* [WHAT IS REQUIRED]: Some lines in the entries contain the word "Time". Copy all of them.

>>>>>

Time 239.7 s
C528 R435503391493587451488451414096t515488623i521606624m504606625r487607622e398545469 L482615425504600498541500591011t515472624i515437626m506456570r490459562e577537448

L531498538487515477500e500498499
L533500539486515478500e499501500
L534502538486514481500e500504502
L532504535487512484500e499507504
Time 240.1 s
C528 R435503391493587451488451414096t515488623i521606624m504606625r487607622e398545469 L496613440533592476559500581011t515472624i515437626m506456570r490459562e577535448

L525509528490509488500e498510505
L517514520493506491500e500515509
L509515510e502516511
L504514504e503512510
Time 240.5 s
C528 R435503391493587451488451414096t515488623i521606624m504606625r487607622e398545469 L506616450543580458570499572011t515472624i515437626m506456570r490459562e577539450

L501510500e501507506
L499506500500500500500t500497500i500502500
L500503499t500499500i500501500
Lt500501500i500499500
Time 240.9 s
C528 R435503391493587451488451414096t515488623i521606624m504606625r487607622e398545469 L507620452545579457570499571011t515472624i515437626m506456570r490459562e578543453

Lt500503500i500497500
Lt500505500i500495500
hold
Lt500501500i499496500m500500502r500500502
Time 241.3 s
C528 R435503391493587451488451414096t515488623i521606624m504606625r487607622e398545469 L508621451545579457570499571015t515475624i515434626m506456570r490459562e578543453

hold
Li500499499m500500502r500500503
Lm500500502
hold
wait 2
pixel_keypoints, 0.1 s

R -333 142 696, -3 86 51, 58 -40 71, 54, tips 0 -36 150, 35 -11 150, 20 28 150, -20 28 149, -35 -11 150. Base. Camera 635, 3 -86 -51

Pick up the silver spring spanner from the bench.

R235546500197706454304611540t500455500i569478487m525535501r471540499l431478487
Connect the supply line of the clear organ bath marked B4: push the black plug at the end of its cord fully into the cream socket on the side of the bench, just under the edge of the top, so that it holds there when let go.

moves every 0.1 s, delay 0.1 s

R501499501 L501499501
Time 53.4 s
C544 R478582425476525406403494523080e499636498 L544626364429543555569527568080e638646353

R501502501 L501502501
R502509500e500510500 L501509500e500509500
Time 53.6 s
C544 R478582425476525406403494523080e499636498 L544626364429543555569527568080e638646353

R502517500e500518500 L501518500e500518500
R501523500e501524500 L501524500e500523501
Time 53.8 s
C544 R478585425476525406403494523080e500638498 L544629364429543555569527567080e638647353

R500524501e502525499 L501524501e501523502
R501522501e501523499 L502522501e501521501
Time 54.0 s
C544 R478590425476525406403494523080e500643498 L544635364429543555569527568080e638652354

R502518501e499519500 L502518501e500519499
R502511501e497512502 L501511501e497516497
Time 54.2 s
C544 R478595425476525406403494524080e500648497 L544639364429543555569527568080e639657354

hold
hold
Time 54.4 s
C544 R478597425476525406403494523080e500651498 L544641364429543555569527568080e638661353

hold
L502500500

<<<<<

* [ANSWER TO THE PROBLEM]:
Time 239.7 s
Time 240.1 s
Time 240.5 s
Time 240.9 s
Time 241.3 s
Time 53.4 s
Time 53.6 s
Time 53.8 s
Time 54.0 s
Time 54.2 s
Time 54.4 s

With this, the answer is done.